Когда отъехали с версту, навстречу ростовской охоте из тумана показались ещё пять всадников с собаками. Впереди ехал свежий, красивый старик с большими седыми усами.
— Здравствуйте, дядюшка! — сказал Николай, когда старик подъехал к нему.
— Чистое дело марш!.. Так и знал, — заговорил дядюшка (это был дальний родственник, небогатый сосед Ростовых), — так и знал, что не вытерпишь, и хорошо, что едешь. Чистое дело марш! (Это была любимая поговорка дядюшки.) Бери заказ сейчас, а то мой Гирчик донёс, что Илагины с охотой в Корниках стоят; они у тебя — чистое дело марш! — под носом выводок возьмут.
— Туда и иду. Что же, свалить стаи? — спросил Николай. — Свалить…

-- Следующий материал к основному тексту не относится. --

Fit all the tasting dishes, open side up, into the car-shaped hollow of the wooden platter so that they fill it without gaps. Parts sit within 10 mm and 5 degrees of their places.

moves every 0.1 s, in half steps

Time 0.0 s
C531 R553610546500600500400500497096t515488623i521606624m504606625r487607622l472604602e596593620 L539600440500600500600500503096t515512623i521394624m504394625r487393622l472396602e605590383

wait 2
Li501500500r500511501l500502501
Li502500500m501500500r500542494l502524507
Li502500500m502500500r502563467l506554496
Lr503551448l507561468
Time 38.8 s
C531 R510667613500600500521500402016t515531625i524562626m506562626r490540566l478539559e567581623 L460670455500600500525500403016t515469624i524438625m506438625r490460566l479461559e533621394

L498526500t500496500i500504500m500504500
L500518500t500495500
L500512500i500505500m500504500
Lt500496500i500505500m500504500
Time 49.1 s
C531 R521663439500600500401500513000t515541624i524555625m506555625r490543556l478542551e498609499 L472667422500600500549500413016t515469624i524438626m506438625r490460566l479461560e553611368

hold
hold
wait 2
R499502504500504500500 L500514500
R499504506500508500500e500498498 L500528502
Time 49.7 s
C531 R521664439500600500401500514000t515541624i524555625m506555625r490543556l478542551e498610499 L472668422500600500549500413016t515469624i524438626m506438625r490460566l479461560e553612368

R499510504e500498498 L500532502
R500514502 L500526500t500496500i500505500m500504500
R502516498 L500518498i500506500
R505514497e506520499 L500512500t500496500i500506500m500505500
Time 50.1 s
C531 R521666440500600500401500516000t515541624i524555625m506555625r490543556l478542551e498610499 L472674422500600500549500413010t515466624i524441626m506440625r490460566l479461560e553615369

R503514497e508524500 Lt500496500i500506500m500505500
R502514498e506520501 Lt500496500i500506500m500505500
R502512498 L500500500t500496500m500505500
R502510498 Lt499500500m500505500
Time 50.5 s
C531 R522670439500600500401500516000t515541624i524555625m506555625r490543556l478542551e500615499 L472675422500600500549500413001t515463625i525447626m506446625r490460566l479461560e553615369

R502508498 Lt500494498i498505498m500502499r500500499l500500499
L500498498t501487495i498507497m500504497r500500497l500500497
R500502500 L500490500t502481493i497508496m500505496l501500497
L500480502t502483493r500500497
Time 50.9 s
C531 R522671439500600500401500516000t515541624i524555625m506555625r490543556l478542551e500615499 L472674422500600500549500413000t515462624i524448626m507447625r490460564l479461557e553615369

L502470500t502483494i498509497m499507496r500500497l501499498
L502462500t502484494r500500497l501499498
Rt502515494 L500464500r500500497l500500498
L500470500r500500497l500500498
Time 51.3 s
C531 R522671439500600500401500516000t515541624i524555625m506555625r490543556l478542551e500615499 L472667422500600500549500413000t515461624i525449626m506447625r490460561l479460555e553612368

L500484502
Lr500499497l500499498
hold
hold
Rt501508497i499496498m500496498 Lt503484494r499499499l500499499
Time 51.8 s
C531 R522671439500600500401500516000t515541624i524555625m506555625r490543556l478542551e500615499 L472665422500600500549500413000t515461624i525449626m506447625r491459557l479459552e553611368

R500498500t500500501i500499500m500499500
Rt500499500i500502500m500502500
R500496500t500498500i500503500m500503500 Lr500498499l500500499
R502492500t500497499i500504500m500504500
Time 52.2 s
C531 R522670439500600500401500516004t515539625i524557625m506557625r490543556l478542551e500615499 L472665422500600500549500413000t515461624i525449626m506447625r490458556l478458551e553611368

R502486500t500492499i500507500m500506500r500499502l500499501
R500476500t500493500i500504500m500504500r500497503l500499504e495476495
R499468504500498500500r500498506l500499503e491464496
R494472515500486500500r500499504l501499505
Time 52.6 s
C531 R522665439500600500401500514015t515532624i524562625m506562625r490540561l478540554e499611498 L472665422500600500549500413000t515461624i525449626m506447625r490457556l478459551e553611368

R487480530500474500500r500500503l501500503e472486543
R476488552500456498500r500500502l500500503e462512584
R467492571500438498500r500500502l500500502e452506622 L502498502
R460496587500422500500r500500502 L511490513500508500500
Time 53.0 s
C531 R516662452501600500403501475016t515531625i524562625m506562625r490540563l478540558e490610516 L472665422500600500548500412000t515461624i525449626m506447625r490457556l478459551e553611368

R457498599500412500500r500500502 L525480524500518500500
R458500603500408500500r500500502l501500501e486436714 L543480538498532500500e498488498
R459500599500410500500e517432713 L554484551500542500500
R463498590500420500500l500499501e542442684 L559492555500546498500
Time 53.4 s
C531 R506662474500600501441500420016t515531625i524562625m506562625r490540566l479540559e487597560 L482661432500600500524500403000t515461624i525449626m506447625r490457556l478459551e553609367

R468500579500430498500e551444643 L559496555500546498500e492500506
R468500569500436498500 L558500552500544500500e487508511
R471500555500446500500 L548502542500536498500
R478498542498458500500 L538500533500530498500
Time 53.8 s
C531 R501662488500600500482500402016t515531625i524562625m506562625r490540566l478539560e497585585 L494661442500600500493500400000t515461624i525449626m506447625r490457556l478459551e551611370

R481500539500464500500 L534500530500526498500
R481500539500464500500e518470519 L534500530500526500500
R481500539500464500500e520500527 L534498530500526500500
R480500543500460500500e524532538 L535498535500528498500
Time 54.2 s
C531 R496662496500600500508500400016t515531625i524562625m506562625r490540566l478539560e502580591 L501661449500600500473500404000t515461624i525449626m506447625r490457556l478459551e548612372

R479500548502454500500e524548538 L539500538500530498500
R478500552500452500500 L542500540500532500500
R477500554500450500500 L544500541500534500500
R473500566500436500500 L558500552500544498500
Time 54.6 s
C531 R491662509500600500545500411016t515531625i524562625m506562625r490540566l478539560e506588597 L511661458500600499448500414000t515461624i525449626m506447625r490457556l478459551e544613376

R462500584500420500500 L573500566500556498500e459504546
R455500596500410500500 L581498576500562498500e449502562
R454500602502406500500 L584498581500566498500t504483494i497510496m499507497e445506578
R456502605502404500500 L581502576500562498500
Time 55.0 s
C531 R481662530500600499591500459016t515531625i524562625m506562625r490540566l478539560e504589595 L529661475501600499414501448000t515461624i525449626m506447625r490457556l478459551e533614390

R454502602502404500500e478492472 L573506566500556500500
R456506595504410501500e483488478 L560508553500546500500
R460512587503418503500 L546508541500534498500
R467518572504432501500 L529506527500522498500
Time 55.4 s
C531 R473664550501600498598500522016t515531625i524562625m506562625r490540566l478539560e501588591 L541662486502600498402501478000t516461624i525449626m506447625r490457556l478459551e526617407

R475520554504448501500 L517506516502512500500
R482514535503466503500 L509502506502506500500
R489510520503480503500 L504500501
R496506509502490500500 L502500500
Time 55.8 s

Гончих соединили в одну стаю, и дядюшка с Николаем поехали рядом. Наташа, закутанная платками, из-под которых виднелось оживлённое, с блестящими глазами лицо, подскакала к ним, сопутствуемая не отстававшими от неё Петей и Михайлой-охотником и берейтером, который был приставлен нянькой при ней. Петя чему-то смеялся и бил и дёргал свою лошадь. Наташа ловко и уверенно сидела на своём вороном Арабчике и верною рукой, без усилия, осадила его.
Дядюшка неодобрительно оглянулся на Петю и Наташу. Он не любил соединять баловство с серьёзным делом охоты.
— Здравствуйте, дядюшка, и мы едем, — прокричал Петя.
— Здравствуйте-то здравствуйте, да собак не передавите, — строго сказал дядюшка.
— Николенька, какая прелестная собака Трунила! Он узнал меня, — сказала Наташа про свою любимую гончую собаку.
«Трунила, во-первых, не собака, а выжлец», — подумал Николай и строго взглянул на сестру, стараясь ей дать почувствовать то расстояние, которое их должно было разделять в эту минуту. Наташа поняла это.
— Вы, дядюшка, не думайте, чтобы мы помешали кому-нибудь, — сказала Наташа. — Мы станем на своём месте и не пошевелимся.
— И хорошее дело, графинечка, — сказал дядюшка. — Только с лошади-то не упадите, — прибавил он, — а то — чистое дело марш! — не на чем держаться-то.
Остров Отрадненского заказа виднелся в саженях во ста, и доезжачие подходили к нему. Ростов, решив окончательно с дядюшкой, откуда бросать гончих, и указав Наташе место, где ей стоять и где никак ничего не могло побежать, направился в заезд над оврагом.
— Ну, племянничек, на матёрого становишься, — сказал дядюшка, — чур, не гладить.
— Как придётся, — отвечал Ростов. — Карай, фюит! — крикнул он, отвечая этим призывом на слова дядюшки. Карай был старый и уродливый бурдастый кобель, известный тем, что он в одиночку бирал матёрого волка. Все стали по местам.